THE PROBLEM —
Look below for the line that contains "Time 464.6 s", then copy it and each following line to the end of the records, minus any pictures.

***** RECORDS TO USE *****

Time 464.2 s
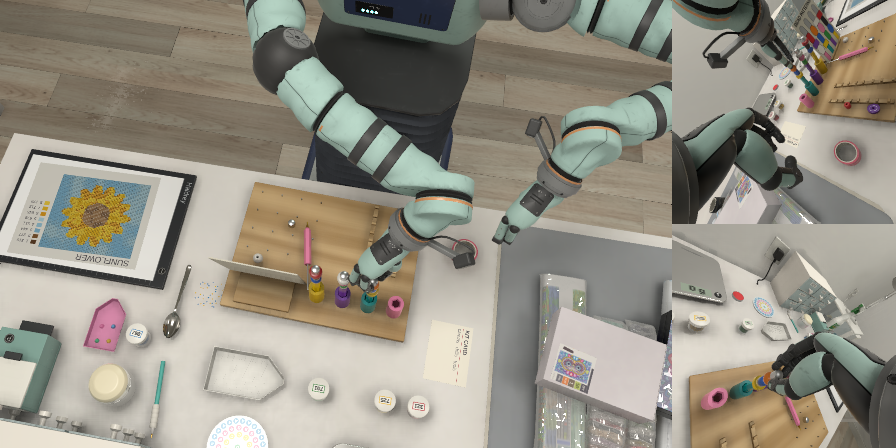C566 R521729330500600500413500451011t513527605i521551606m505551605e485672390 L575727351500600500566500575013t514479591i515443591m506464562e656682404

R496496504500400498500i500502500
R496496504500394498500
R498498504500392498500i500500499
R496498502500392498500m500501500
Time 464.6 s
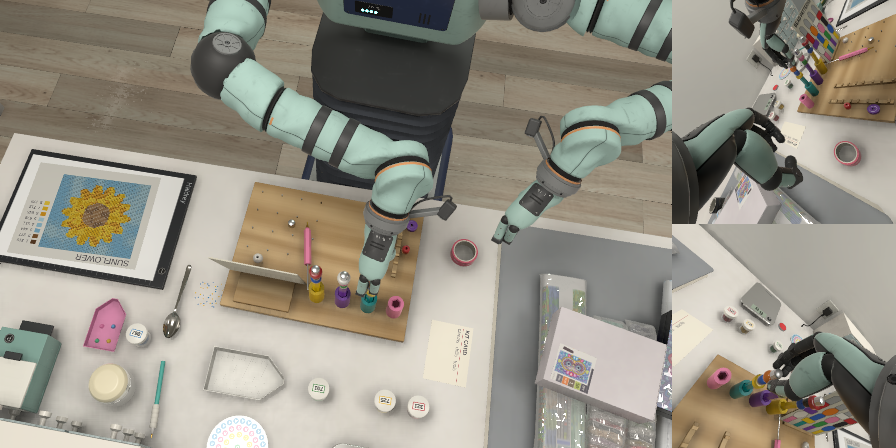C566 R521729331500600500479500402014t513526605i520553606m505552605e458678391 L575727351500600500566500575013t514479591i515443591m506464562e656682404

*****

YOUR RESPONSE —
Time 464.6 s
C566 R521729331500600500479500402014t513526605i520553606m505552605e458678391 L575727351500600500566500575013t514479591i515443591m506464562e656682404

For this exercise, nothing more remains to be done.